Continuing from the last post, with the original default configuration you could browse shares on the server, but with the updated configuration you can’t.
We have joined the server to Active Directory and there are likely no issues reported with running pbis status, so what could be wrong?
I had a look through some logs in /var/log/samba/, where there are logs for each machine that has tried to access a samba share. Open one of them and you’ll possibly see four errors occur (with the timestamp lines removed)
get_schannel_session_key: could not fetch trust account password for domain 'Troliver' cli_rpc_pipe_open_schannel: failed to get schannel session key from server domaincontroller.troliver.com for domain Troliver. connect_to_domain_password_server: unable to open the domain client session to machine domaincontroller.troliver.com. Error was : NT_STATUS_CANT_ACCESS_DOMAIN_INFO. domain_client_validate: Domain password server not available.
This is crazy; it seems like there is something wrong with joining the domain – but we are already on the domain and can change users! Ah ha, but I haven’t yet run the Samba-Interop installer, which allows you to integrate PBIS authentication with Samba.
Following this guide, for version 8.x, I ran /opt/pbis/bin/samba-interop-install – but this failed!
Found smbd version 4.1.6-Ubuntu Unsupported smbd version 4.1.6-Ubuntu Error: ERROR_PRODUCT_VERSION
If anyone asks what the difference is when using Ubuntu over CentOS, one answer you might commonly find on Google is to do with how “up-to-date” Ubtuntu is, with new and updated packages all the time, compared to CentOS which may be lagging behind with older, more stable, releases. So at the time of writing, Ubuntu’s implementation of Samba – as installed by default – is at version 4.16 and PBIS is at 8.2.1.something. Both are the latest; yet they don’t work together when using the samba-interop-install to link PBIS with Samba, which only supports versions up to 3.5 it seems.
In fact, this seems to be a problem that has been around for a while. Its for PowerBroker to figure out and fix; but actually, they even only discuss version 3 in their installation guide. So we probably can’t use Samba 4 at all and there is no indication that that will change. In the meantime, you have to use an older version of Samba. But how?

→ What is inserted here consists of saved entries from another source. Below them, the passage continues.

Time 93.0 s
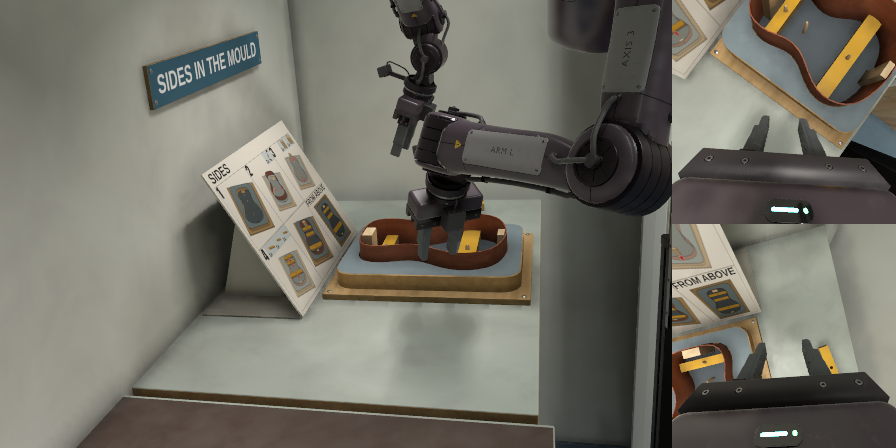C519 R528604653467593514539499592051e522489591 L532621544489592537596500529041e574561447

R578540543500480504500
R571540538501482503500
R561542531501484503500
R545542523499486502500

[The hard way that I didn’t end up using] – Make Samba yourself
- For this, you’ll need to have installed gcc and make. You then have to remove Samba, which should also prompt you to remove libnss-winbind, libpam-winbind, samba and winbind. Use apt-get purge to get rid of the local repository files too.

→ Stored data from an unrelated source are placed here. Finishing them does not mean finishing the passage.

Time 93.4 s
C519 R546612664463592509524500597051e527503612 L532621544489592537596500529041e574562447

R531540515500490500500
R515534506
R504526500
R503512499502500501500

- Next, you can find an appropriate version of Samba 3 to compile here (probably version 3.5 or below).
- Download it with wget (package address), use tar -xvzf to extract it, go to the source3 folder and run ./configure. This can take a while..
- Run make, more time again.
- Finally do make install
- If it all completes successfully, you can delete all of these files that you downloaded and extracted
- The installation process should have put Samba into /usr/local/ – which is where any newly compiled stuff goes by default
- After this, you need to do a few more things, but I found a much easier way to do it instead; see below.

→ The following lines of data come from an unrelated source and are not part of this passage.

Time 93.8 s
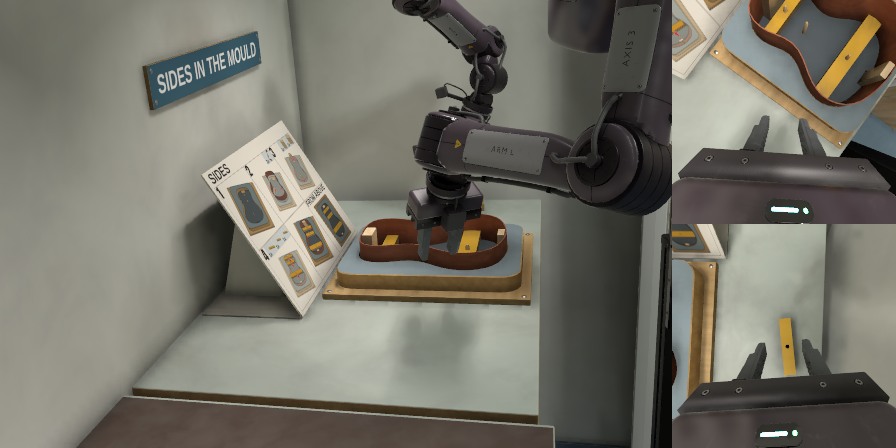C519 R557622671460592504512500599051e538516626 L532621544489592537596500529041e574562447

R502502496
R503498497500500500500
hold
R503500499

[The easier way that I ended up using] – Install Samba from another repository
It looks like there is a way to get this working with an older version of Samba, build for Ubuntu 12. Thankfully, it worked fine – so referring to this link, the following had to be done:
- Edit /etc/apt/sources.list to include the line “deb http://ftp.sernet.de/pub/samba/3.5/debian squeeze main”. This will add the sernet server as a package repository.
- Attempt to perform apt-get update, which will initially fail since you need to have a key to authenticate with the sernet server
- As root (and you have to be, for this), write these two lines:
- gpg –export –armor F4428B1A | apt-key add –
- gpg –keyserver wwwkeys.pgp.net –recv-keys F4428B1A;
- You should now be able to perform an update successfully and install samba from this new repository with apt-get install sernet-samba.
- After this, all other commands should work the same as it would with the original distribution of Ubuntu; you don’t have to use sernet-samba for every samba command you write
Running the samba-interop-install should now work fine and, at least in my case, everything fell into place. Hopefully everything will work better now for other people too – but if anyone has any issues, comments or suggestions, please feel free to discuss them or to get in touch.